İkincisi, büyük ölçekli endüstrilerin aksine, mikro ve küçük işletmeler alternatifleri karşılayamazlar; Kendi termal ünitelerini kurmak gibi, çünkü bunlar ağır maliyetler içeriyor. Mikro ve küçük üniteler ekonomik açıdan zayıf olduğu için, mevcut yetersiz araçları dahilinde ellerinden geldiğince en iyi şekilde yönetmeleri gerekir.

5. Diğer Sorunlar:

Yukarıda sayılan sorunlara ek olarak, mikro ve küçük işletmeler de bir dizi başka sorunla sınırlandırılmıştır.

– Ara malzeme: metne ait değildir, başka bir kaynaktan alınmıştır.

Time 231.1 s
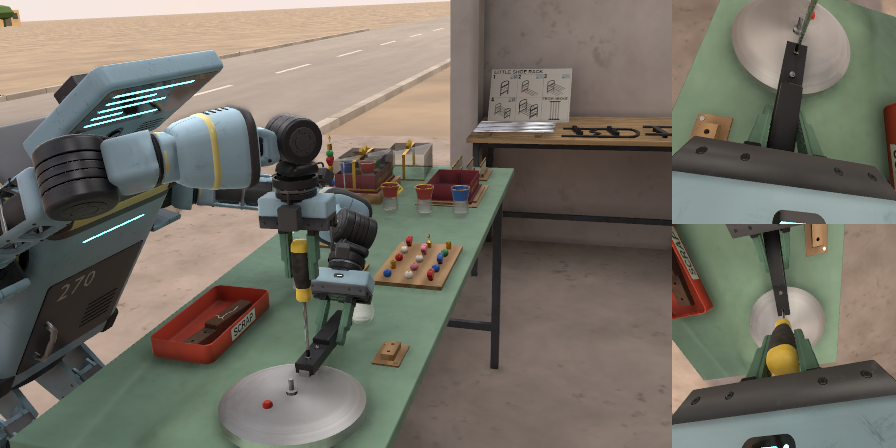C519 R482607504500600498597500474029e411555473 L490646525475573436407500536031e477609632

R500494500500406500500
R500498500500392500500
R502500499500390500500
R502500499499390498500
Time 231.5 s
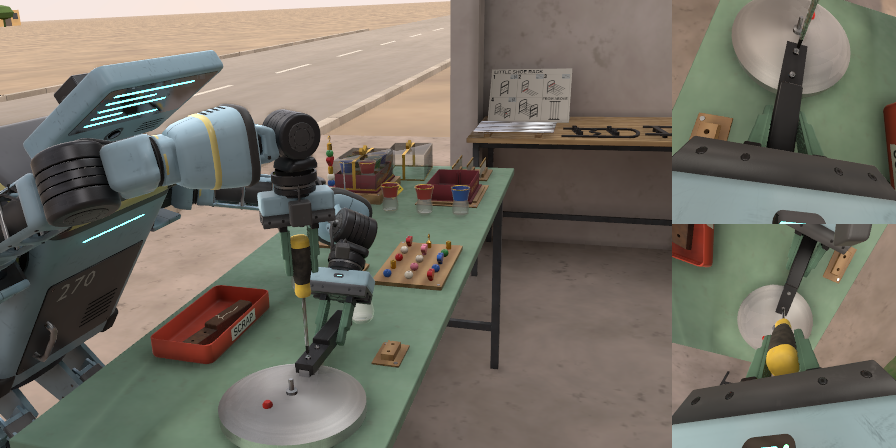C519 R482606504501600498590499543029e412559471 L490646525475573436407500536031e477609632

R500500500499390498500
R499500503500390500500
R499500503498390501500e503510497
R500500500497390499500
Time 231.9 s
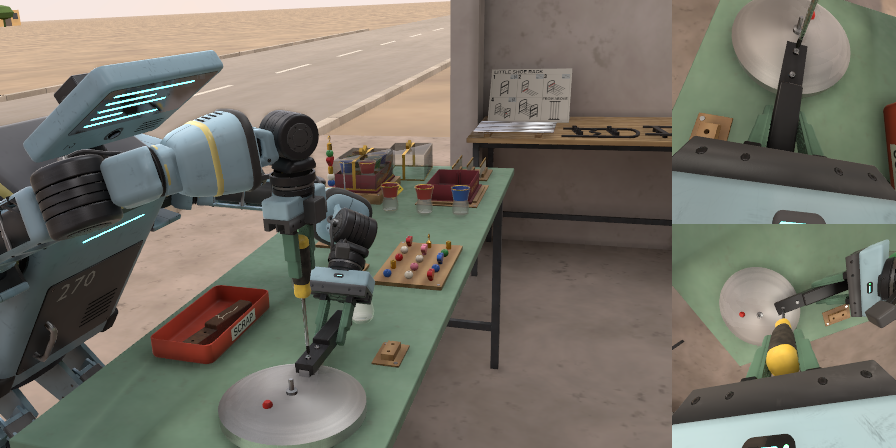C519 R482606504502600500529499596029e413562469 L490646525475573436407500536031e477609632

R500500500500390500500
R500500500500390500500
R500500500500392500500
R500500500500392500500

Yedinci Beş Yıllık Plan'a (GOI 1985: 98) göre, bunlar arasında teknolojik eskime, yetersiz ve düzensiz hammadde temini, organize pazar kanallarının eksikliği, piyasa koşullarının yetersiz olması, operasyonların örgütsel niteliği, kredi olanaklarının yetersizliği sayılabilir. güç, altyapı ve eksik yönetim ve teknik beceriler dahil olmak üzere altyapı olanaklarının kısıtlanması.

Bu sektörlerin tanıtımı ve geliştirilmesi için dönem boyunca kurulan çeşitli destek kuruluşları arasında etkin bir koordinasyon eksikliği olmuştur. Bu konuda alınan çeşitli tedbirlere rağmen kalite bilinci istenen düzeyde üretilmemiştir.

İzlenen maliye politikalarının bazıları, bu kapasitelerin istenmeden ekonomik olmayan işlemlere bölünmesine neden olmuş ve orta sektöre sorunsuz transferlerini engellemiştir. Tüm bu kısıtlamalar, bu sektörü hem yurtiçi hem de ihracat pazarlarındaki büyük sanayiler karşısında dezavantajlı hale getiren çarpık bir maliyet yapısına neden olmuştur.